29 October 2014
The Science and Technology Committee of the UK Parliament’s House of Commons has released a new report on National Health Screening - antenatal, newborn and adult screening programmes delivered free of charge by the NHS.
Screening is the offer of testing for the presence or risk of a serious disease or condition to a defined group of healthy, non-symptomatic people, based on the principle that early detection of disease can improve health outcomes. The report is the result of an inquiry launched last year; responses were received from over fifty individuals and organisations, including the PHG Foundation.
The new report, National Health Screening, notes that public perception of health screening is generally positive and expectations of screening programmes high; this was said to make it more challenging to convey the potential harms from screening. The report concludes that ‘much more’ needed to be done to ensure that risks as well as benefits were clearly communicated in a balanced fashion by both the NHS and private providers. The Committee calls for a standardised process for the production of screening information and better communications training for health professionals.
With respect to the evidence base for screening (including costs), the importance of careful review by the National Screening Committee (NSC) is emphasised. The report is critical of some screening programmes that were said to have been introduced ‘without a rigorous evidence base’ or NSC review.
Besides calling for use of a more robust and transparent evidence review process by the NSC, the report also recommends development of improved horizon-scanning capacity for relevant new technological developments; many genomic tests fall into this category. NSC Director of Programmes Dr Anne Mackie cited the example of non-invasive prenatal diagnosis as an example of previous responsiveness to emerging science by the NSC; the potential impact of this new technology on health services including antenatal screening was first highlighted by the PHG Foundation’s 2009 report, Cell-free fetal nucleic acids for non-invasive prenatal diagnosis.

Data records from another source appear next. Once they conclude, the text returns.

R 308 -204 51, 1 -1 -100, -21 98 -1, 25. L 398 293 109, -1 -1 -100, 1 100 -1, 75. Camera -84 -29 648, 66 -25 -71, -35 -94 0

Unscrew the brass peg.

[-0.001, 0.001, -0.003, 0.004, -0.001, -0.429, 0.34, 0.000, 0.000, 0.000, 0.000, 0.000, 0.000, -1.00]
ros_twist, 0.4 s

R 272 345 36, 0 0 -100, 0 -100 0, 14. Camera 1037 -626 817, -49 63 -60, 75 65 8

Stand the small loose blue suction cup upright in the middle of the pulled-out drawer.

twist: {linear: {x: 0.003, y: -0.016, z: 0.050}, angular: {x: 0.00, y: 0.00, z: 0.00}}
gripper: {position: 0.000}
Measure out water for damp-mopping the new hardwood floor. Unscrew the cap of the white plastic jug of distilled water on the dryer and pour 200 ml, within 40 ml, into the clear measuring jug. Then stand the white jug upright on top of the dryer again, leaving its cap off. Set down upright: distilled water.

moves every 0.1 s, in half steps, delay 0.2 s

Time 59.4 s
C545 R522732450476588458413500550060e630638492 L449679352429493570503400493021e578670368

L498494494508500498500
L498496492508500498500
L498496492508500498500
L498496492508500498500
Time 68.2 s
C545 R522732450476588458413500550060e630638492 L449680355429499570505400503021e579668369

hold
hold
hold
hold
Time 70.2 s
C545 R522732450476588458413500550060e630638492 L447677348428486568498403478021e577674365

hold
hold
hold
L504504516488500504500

The Committee also recognised the particular impact of genomic technologies and screening for rare inherited diseases, which require a special consideration with respect to evidence requirements and may raise distinct ethical, legal and social issues (ELSI). In particular, a review of the criteria for decision-making on potential genetic screening programmes is recommended.

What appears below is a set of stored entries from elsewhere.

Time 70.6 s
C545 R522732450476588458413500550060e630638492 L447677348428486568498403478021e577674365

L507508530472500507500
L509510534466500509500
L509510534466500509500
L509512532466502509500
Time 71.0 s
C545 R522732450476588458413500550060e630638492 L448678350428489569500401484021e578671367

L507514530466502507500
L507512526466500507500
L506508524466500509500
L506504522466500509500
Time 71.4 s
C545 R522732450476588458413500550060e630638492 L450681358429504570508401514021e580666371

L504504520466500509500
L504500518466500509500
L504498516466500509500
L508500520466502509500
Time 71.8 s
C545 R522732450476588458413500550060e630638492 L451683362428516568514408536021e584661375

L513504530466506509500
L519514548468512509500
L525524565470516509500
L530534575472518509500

Looking ahead, Committee chair Andrew Miller MP said: “Developments in genetic science mean that it should soon become possible to target screening programmes directly at those most of risk of certain diseases. It is imperative that the UK National Screening Committee develops its capacity for horizon scanning and ensures that proven developments in screening are supported and implemented across the NHS”.

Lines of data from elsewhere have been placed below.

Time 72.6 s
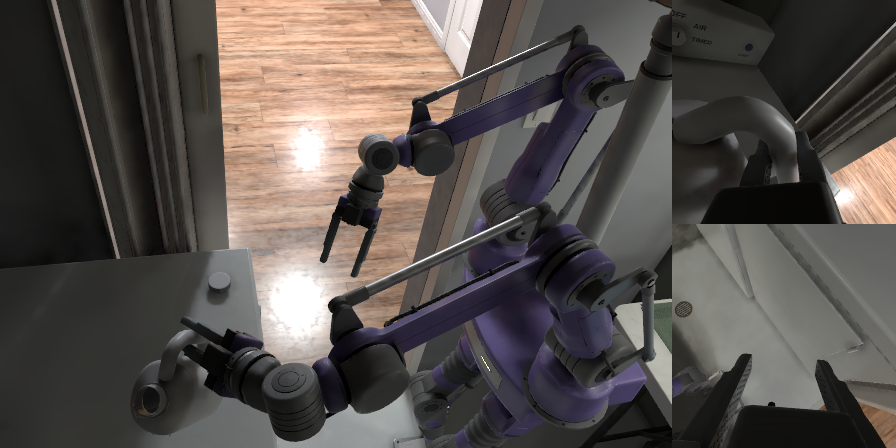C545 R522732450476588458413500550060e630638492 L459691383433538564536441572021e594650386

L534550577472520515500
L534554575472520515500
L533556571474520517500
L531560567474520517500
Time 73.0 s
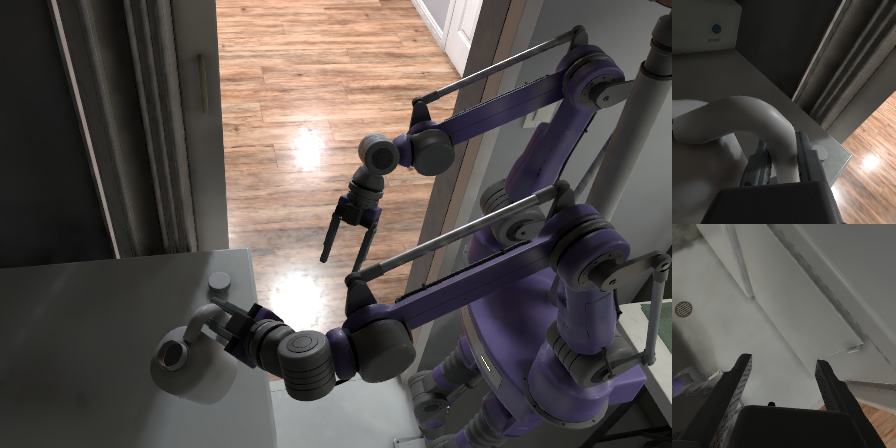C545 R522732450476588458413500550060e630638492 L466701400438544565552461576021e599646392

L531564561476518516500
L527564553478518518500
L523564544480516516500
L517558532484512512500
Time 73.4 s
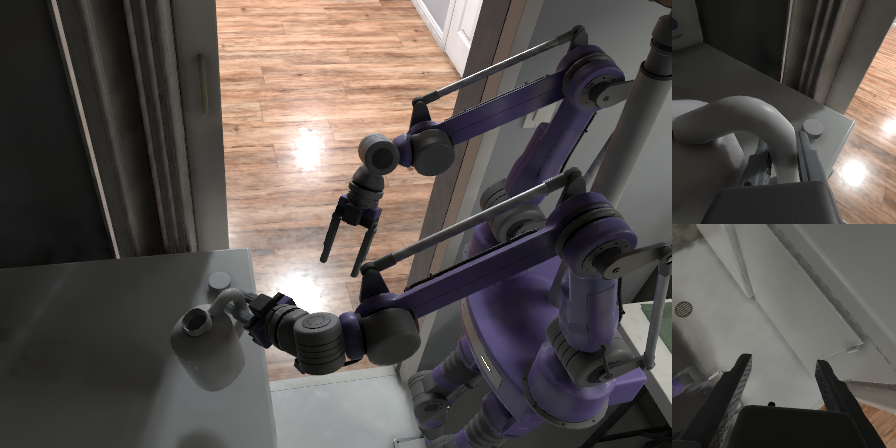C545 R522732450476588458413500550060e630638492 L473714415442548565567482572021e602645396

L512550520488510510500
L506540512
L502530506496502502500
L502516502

PHG Foundation Director Dr Hilary Burton, who gave evidence to the inquiry on screening, said that she was pleased by the attention paid to the Foundation’s work on stratified screening for cancer and how this would impact on health systems, adding: “We were very clear, as were other witnesses, that risk stratification would become a reality in screening programmes and so we welcome the Committee’s strong recommendation that the NSC and the NHS should look at how such developments would be supported and a wider commitment to achieving some formal mechanism for horizon scanning for the Committee”.